Kpi for Corporate Legal Department

Track KPIs using an intelligent legal technology solution. Or get a head start when setting up your KPIs with the advice of our digital legal experts: Hans Van Heghe and Yves Lefere. “But only gigantic legal services can do that.” Then it became more difficult. The next request was for the legal department to create and deliver KPIs. KPIs are metrics you track to determine if you`re on target with a goal or benchmark. Aside from the fact that, again, I had no idea what to measure (or how to measure it), it was infinitely harder now because the demand came from the CFO and CEO. Unlike my HR friends, this meant that it would be very difficult to “tamper” with it, i.e. I actually had to develop large, functional KPIs. Damn. As with SMART goals, we finally figured this out and developed KPIs that measured different facets of the legal department. Nevertheless, it was and still is an unsatisfactory experience for many in-house lawyers.

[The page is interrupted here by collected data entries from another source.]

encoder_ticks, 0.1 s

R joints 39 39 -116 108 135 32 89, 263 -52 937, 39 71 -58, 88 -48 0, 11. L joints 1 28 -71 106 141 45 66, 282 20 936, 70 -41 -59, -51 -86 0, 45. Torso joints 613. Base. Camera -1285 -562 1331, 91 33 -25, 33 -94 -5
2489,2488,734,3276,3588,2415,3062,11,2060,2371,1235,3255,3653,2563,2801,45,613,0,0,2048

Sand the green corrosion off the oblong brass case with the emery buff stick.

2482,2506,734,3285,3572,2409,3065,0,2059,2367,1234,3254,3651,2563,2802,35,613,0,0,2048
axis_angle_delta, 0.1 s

Especially because looking at numbers and graphs on pretty dashboards can be fun for some, there`s usually little context conveyed or captured by a KPI. Without context, you`re missing out on many important nuances about the value of an in-house legal department. KPIs, for example, rarely grasp how departments “think” and “react” to suddenly prioritize pressing issues, what work is set aside (or additional legal fees are incurred) because the CEO or a particular business unit now has a new No. 1 priority. How do you distinguish between an in-house lawyer who may be stuck in a mega-deal or a complex case and others who deal with dozens of minor but important issues? Or how to find out what risks, litigation, bad deals, costs and other pain are avoided because the legal department was involved. In other words, KPIs are all about measuring intangibles, and much of what in-house lawyers do every day – and where they add the most value – often takes the form of those intangibles. The biggest mistake most legal departments make is trying to track too many KPIs. If you have more than ten, you have problems and may overanalyze things.

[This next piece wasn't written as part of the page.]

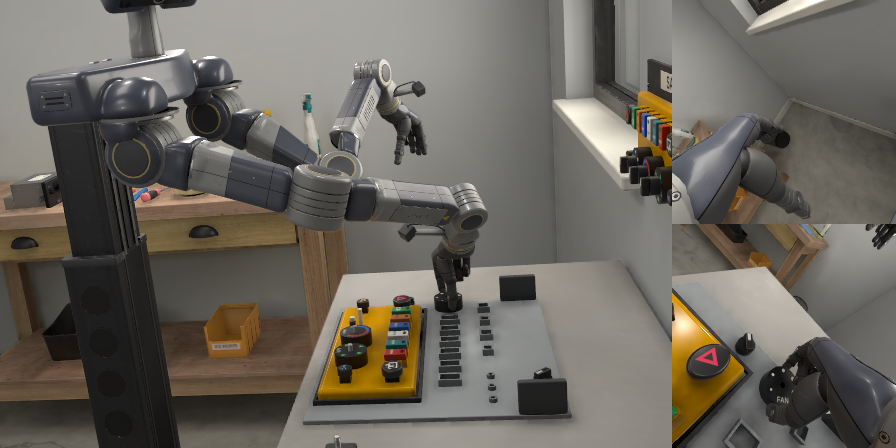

The process should go like this: What story would you like to tell about your department, the legal work done in-house, and the value of contributions from you and the in-house legal team? In the following articles in this series, we`ll take an in-depth look at metrics and KPIs that affect: 1. Contract quantity. Fairly simple measure: how many contracts did the legal department conclude during the measurement period? It can be just a gross number or, better, a target set earlier in the year, such as 500 contracts per quarter. I like this measure because I have always believed that one of the highest and best applications of the legal department is the conclusion of contracts, because contracts are the big one on the runners of the company. If you want to go into detail, you can break down the number of contracts by type, such as: commercial contracts, NDAs, suppliers, complex, simple, in value or other types of contracts that your department is working on. This CPI for the legal department is a popular comparison with internal expenses because it gives a clearer picture of the percentage of work and expenses done internally and externally. 7. Compliance Management. This requires the company`s compliance function to be located in the legal department, which is still quite common today.

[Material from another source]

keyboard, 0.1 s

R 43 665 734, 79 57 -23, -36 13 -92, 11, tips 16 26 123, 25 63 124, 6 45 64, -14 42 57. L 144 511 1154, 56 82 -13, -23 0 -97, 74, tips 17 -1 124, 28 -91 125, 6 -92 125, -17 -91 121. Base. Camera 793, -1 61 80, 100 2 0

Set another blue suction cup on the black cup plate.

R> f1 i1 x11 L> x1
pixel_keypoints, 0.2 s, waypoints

As with process management, it is difficult to create a KPI for this domain. In my experience (and because the board has always been interested in compliance issues), we have followed, among other things: I`m having trouble writing this post about KPIs. It took much longer than it should have been – with several starts and stops. First, should they be KPIs or KPIs? Much like the debate about UBI and UBI in baseball, passions on this point run high. I think “KPIs” sounds better, so I`ll go for it. Second, and more important than the KPI/KPI controversy, KPIs don`t work particularly well for in-house legal departments. In fact, I had that eureka moment a long time ago when I was first asked, as General Counsel, to provide “SMART” targets[1] to the legal service for a coming calendar year. I literally had no idea what they (HR) were talking about.

And when I asked them for a few examples, it was clear they had no idea either – at least when it came to developing SMART goals for the legal department. For other parts of the business, SMART goals seemed obvious and worked very well. For the legal, not so much. But I (and my team) eventually figured it out and came up with goals that were a bit muddy – “SMART-ish” – but no one objected to. For some examples, see an older article titled “Setting Goals for the Legal Service.” Once you have a good understanding of what will affect your legal department`s KPIs, it`s important that you create KPIs that are achievable, measurable, and linked to desired outcomes. The best way to do this is to ask the following questions: However, it`s less common for legal teams to actually get the obvious and ask their peers directly what they want. Where do your sales colleagues value your contribution the most? When and how do they want this service to be provided? We`ve worked with dozens of legal teams who wanted to be more data-driven, and the same metrics keep popping up.